Я говорю: эта женщина. Гельдерлин, Малларме и все те, чьей темой в поэзии является ее сущность, видели в действии называния тревожащее чудо. Слово дает мне то, что оно означает, но предварительно подавив его.



Чтобы я мог сказать: эта женщина, я должен так или иначе лишить ее плотской реальности, сделать ее отсутствующей, уничтожить ее. Слово подает мне некую сущность, но лишенную бытия. Оно становится отсутствием бытия, отрицанием его, тем, во что оно превращается после того, как его лишают бытия, то есть самим фактом небытия. С этой точки зрения говорить – это странное право. Гегель, остающийся в этом отношении другом и сподвижником Гельдерлина, писал в тексте, предшествовавшем «Феноменологии»: «Первым действием, сделавшим Адама господином зверей, было их называние, то есть отмена им их существования (как существующих)» [Эссе, объединенное под названием «Система 1803–1804 годов». Во «Введении в чтение Гегеля» А. Кожев, комментируя отрывок из «Феноменологии», прекрасно показывает, что для Гегеля понимание равнозначно убийству.]. Гегель имеет в виду, что с этого момента кошка перестала быть исключительно реальной кошкой, чтобы стать также идеей. Смысл слова, таким образом, предполагает как прелюдию ко всякому слову нечто вроде обширной катастрофы, потопа, разливающегося целым морем над всем живым. Бог создал живые существа, а человеку пришлось их уничтожить. Только тогда они обрели для него смысл, и он воссоздал их из этой смерти, в которой они сгинули; но вместо, так сказать, живых существ возникла лишь сущность, и человек оказался обреченным жить и воспринимать все только через смысл, который ему пришлось создавать. Он вдруг увидел себя узником дня и понял, что дню этому нет конца, ибо даже конец его был светом, так как этот конец существ и породил их смысл, то есть сущность.
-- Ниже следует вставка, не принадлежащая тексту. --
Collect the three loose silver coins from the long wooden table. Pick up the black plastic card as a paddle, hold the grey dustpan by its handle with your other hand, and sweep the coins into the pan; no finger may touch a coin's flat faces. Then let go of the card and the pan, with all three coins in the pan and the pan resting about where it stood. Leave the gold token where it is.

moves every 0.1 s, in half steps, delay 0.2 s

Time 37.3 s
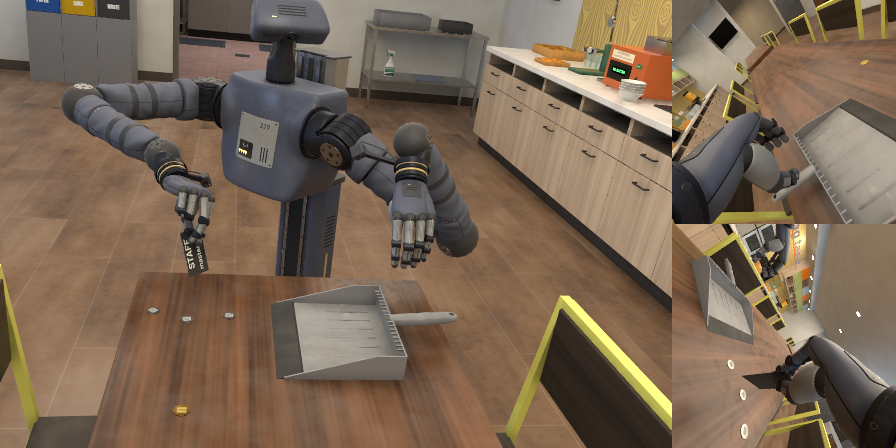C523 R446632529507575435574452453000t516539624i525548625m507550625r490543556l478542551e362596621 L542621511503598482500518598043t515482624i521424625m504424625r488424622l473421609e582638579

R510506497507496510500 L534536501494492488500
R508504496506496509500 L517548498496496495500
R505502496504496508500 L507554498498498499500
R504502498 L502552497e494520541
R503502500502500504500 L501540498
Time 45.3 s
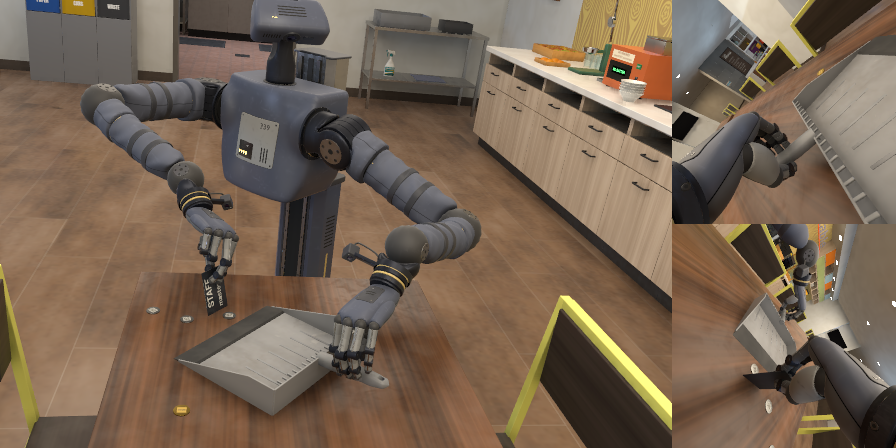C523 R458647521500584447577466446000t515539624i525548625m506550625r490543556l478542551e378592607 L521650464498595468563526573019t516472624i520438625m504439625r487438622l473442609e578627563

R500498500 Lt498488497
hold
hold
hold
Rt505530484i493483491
Безусловно, моя речь никого не убивает. И, однако, когда я говорю: эта женщина, реальная смерть объявлена и уже присутствует в моей речи; моя речь подразумевает, что эта женщина, находящаяся здесь сейчас, может быть разлучена сама с собой, отделена от собственного существования и присутствия и погружена в несуществование и неприсутствие; моя речь по существу представляет такую разрушительную возможность; в каждый момент она содержит явный намек на подобное событие. Моя речь никого не убивает. Но если бы эта женщина не была на самом деле способна умереть, если бы в каждое мгновение жизни ей не угрожала смерть, с которой она связана сущностной связью, я не смог бы производить такую «идеальную» негацию, это отложенное убийство, которым является моя речь.
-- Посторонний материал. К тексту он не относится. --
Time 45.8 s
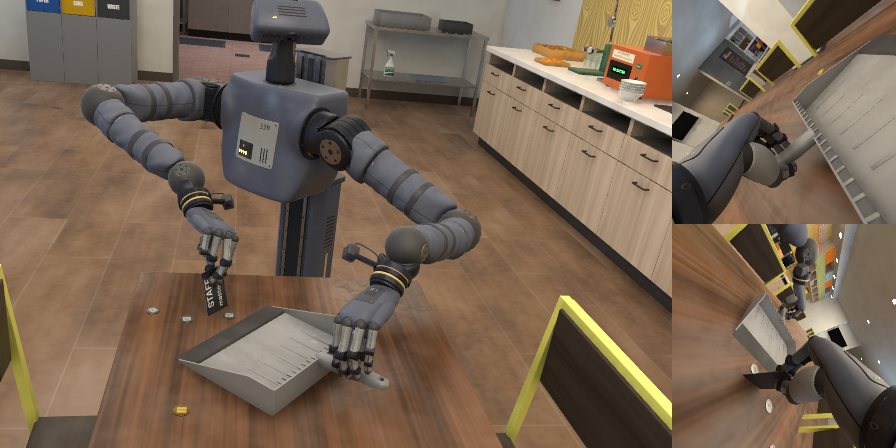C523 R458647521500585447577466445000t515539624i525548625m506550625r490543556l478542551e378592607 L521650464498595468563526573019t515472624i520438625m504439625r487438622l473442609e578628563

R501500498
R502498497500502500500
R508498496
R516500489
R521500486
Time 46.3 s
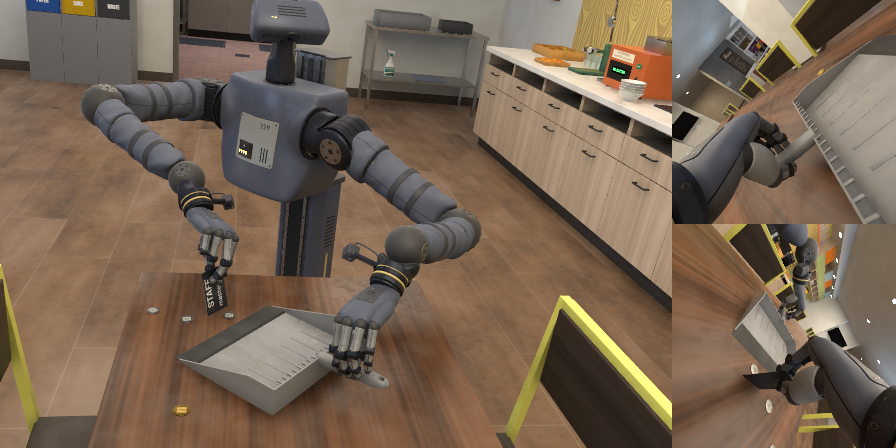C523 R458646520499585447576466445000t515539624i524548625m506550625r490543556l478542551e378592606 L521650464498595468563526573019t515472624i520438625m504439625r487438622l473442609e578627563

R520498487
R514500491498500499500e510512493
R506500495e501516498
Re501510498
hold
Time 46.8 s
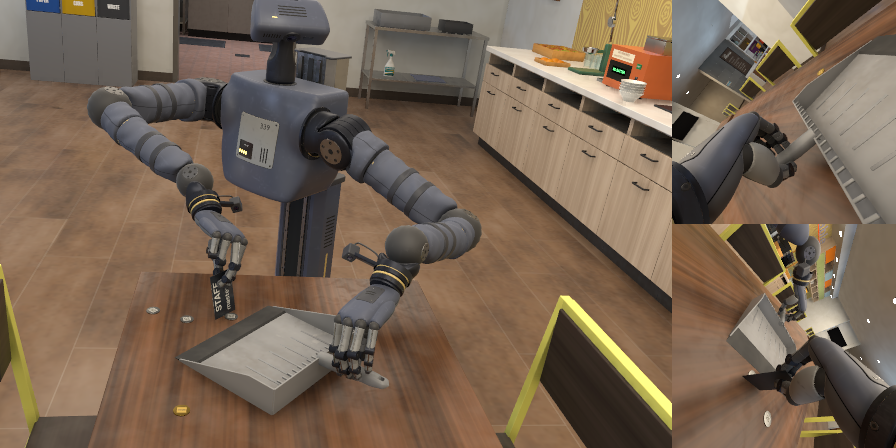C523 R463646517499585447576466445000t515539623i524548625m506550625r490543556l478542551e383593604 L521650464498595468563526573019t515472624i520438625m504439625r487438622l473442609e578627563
Поэтому будет вполне справедливо утверждать, что когда я говорю, через меня говорит смерть. Мои слова как бы предупреждают, что в этот самый миг смерть допускается в мир и внезапно возникает между мной и существом, к которому я обращаюсь: она между нами как разделяющая нас дистанция, но, как дистанция, не позволяющая нам быть разлученными, ибо она – условие обоюдной слышимости. Только смерть позволяет мне ухватить то, что мне нужно; в словах – она единственная возможность их смысла. Без нее все погрузилось бы в абсурд и небытие.